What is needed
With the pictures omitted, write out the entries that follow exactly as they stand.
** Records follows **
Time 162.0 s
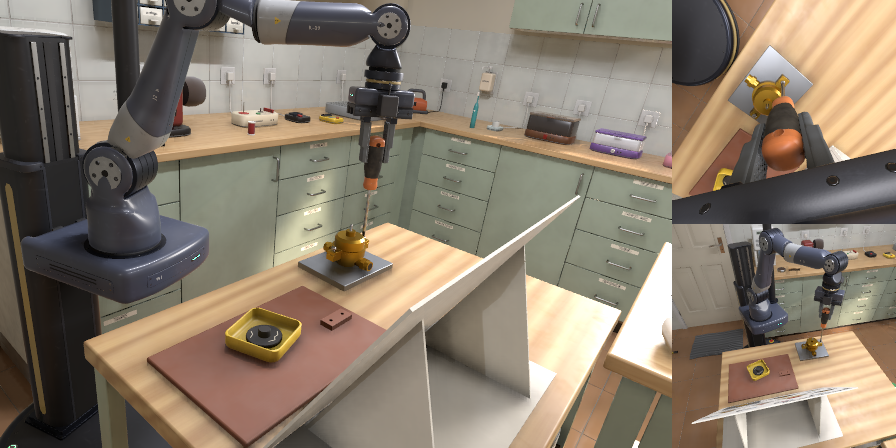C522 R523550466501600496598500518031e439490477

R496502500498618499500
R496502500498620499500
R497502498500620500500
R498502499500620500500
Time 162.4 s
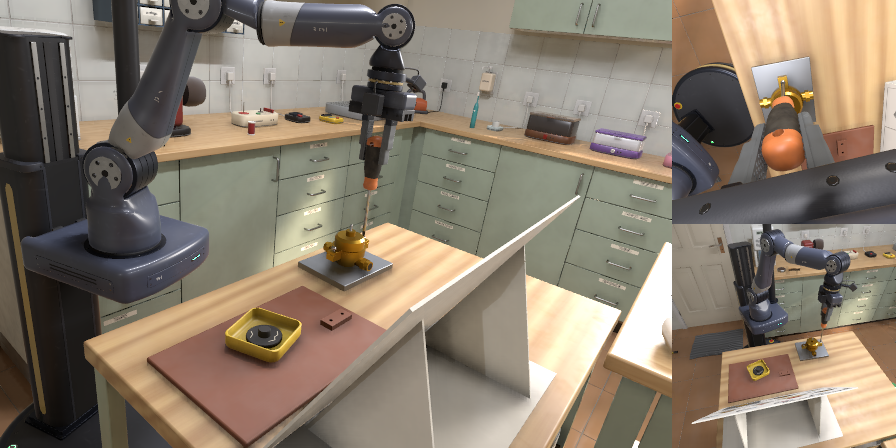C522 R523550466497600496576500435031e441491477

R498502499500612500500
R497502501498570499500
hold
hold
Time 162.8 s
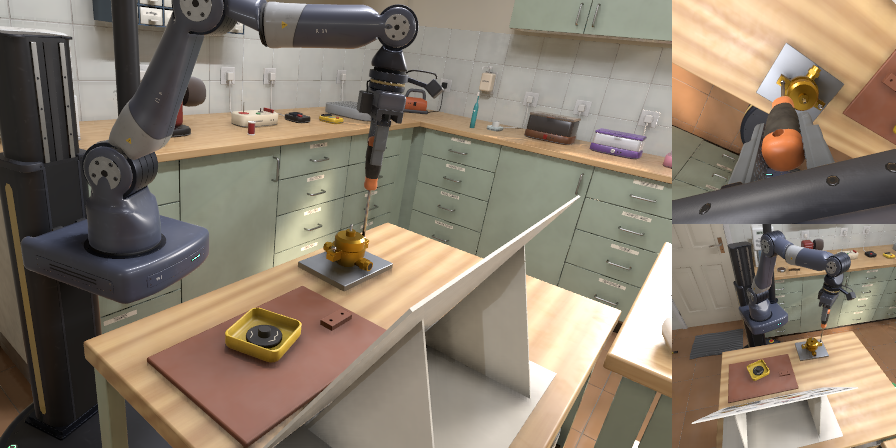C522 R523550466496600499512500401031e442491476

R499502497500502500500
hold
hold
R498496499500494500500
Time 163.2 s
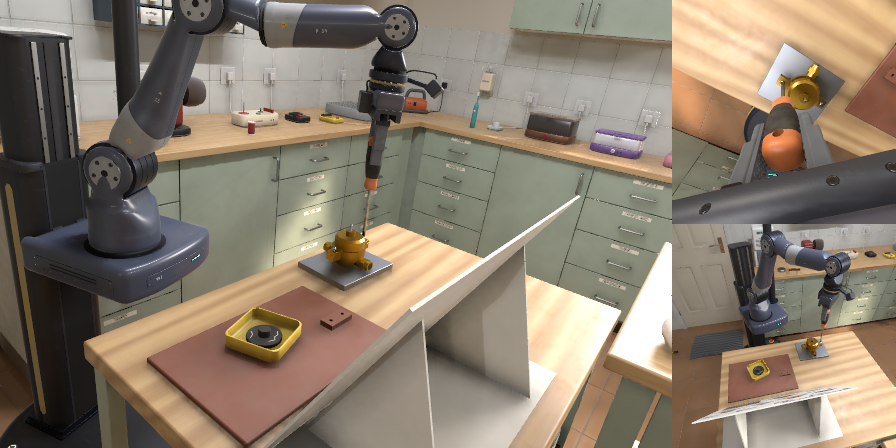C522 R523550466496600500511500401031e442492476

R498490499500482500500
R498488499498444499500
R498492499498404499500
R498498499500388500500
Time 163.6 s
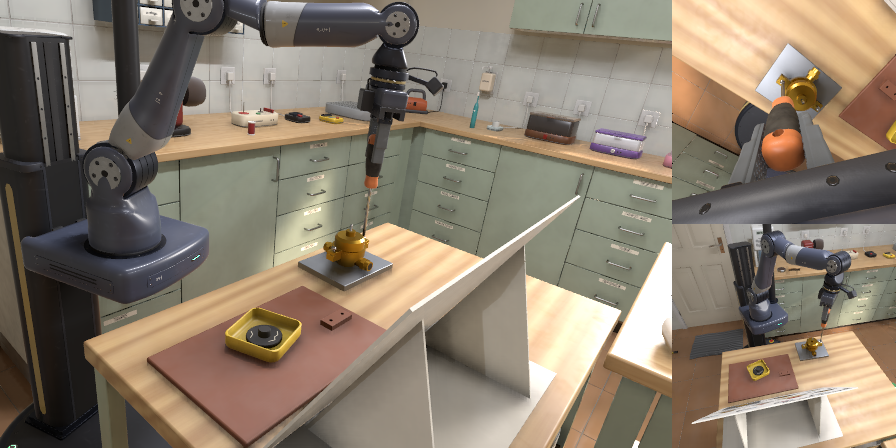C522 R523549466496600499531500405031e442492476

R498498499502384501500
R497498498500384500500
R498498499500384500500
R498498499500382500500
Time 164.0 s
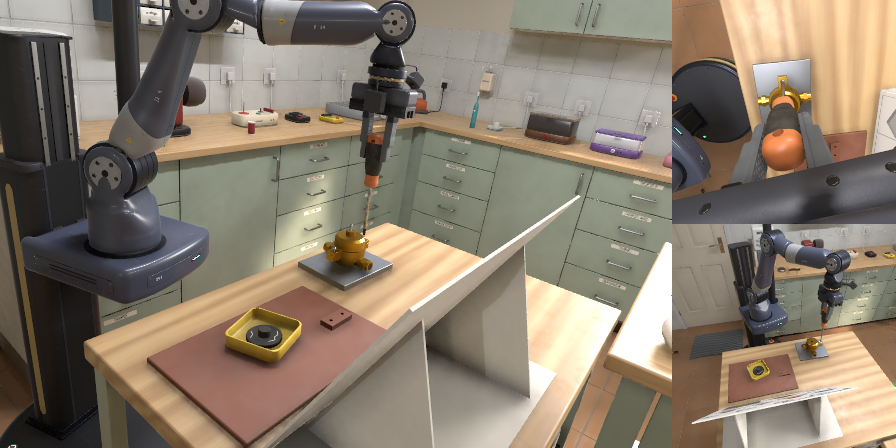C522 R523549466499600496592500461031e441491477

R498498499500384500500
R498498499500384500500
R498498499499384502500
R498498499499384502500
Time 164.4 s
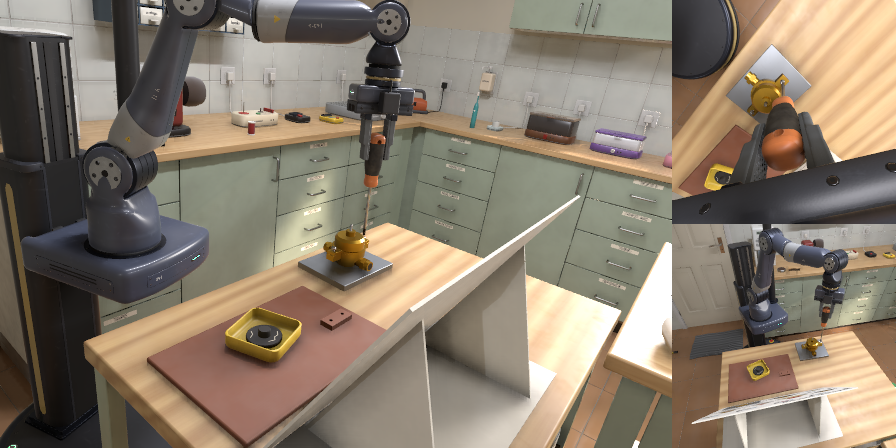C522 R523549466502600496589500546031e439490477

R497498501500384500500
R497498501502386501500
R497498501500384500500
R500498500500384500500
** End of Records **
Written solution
Time 162.0 s
C522 R523550466501600496598500518031e439490477

R496502500498618499500
R496502500498620499500
R497502498500620500500
R498502499500620500500
Time 162.4 s
C522 R523550466497600496576500435031e441491477

R498502499500612500500
R497502501498570499500
hold
hold
Time 162.8 s
C522 R523550466496600499512500401031e442491476

R499502497500502500500
hold
hold
R498496499500494500500
Time 163.2 s
C522 R523550466496600500511500401031e442492476

R498490499500482500500
R498488499498444499500
R498492499498404499500
R498498499500388500500
Time 163.6 s
C522 R523549466496600499531500405031e442492476

R498498499502384501500
R497498498500384500500
R498498499500384500500
R498498499500382500500
Time 164.0 s
C522 R523549466499600496592500461031e441491477

R498498499500384500500
R498498499500384500500
R498498499499384502500
R498498499499384502500
Time 164.4 s
C522 R523549466502600496589500546031e439490477

R497498501500384500500
R497498501502386501500
R497498501500384500500
R500498500500384500500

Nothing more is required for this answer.